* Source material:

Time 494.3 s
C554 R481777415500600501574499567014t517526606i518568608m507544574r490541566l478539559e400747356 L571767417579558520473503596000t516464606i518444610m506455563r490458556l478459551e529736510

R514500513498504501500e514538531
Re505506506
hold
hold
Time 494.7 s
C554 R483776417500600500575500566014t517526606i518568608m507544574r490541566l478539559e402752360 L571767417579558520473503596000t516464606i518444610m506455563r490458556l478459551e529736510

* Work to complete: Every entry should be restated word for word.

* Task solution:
Time 494.3 s
C554 R481777415500600501574499567014t517526606i518568608m507544574r490541566l478539559e400747356 L571767417579558520473503596000t516464606i518444610m506455563r490458556l478459551e529736510

R514500513498504501500e514538531
Re505506506
hold
hold
Time 494.7 s
C554 R483776417500600500575500566014t517526606i518568608m507544574r490541566l478539559e402752360 L571767417579558520473503596000t516464606i518444610m506455563r490458556l478459551e529736510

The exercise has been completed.